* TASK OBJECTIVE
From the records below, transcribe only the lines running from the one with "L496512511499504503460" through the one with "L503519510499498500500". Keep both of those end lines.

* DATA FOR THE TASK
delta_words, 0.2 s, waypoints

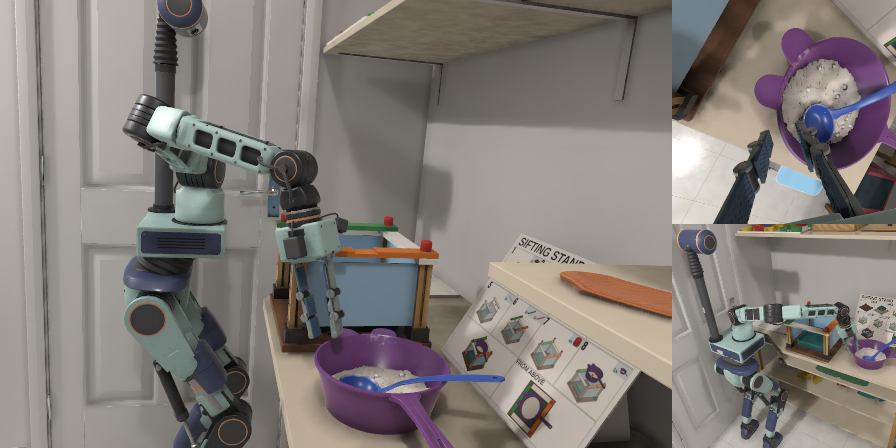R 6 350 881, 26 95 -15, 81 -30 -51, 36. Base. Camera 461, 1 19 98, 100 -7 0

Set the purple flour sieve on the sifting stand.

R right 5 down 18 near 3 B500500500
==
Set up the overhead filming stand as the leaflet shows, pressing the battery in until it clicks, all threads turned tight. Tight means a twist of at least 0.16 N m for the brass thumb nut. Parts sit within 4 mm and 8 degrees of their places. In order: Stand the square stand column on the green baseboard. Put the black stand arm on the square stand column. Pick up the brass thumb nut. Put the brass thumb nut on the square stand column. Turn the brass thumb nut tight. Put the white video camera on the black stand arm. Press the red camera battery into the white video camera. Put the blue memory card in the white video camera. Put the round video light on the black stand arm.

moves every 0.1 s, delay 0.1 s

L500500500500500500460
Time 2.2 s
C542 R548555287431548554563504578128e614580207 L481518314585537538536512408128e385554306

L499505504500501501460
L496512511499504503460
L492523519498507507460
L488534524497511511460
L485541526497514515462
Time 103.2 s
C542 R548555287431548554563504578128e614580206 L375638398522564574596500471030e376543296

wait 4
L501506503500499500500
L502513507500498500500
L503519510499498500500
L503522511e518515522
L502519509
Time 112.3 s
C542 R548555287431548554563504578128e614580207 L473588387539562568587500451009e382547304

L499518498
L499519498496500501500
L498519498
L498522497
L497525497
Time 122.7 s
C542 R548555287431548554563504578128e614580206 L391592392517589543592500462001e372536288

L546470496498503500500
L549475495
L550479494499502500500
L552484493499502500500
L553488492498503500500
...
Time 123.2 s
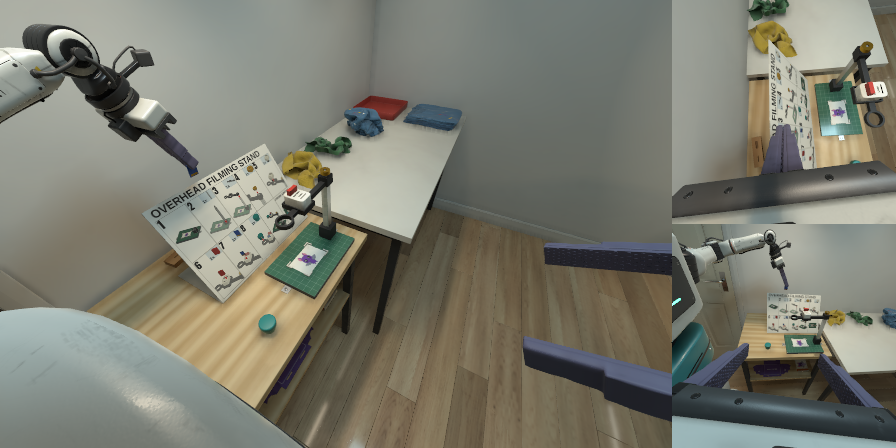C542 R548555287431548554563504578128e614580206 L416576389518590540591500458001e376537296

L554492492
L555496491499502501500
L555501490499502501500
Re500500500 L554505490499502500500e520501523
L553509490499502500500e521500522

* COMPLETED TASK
L496512511499504503460
L492523519498507507460
L488534524497511511460
L485541526497514515462
Time 103.2 s
C542 R548555287431548554563504578128e614580206 L375638398522564574596500471030e376543296

wait 4
L501506503500499500500
L502513507500498500500
L503519510499498500500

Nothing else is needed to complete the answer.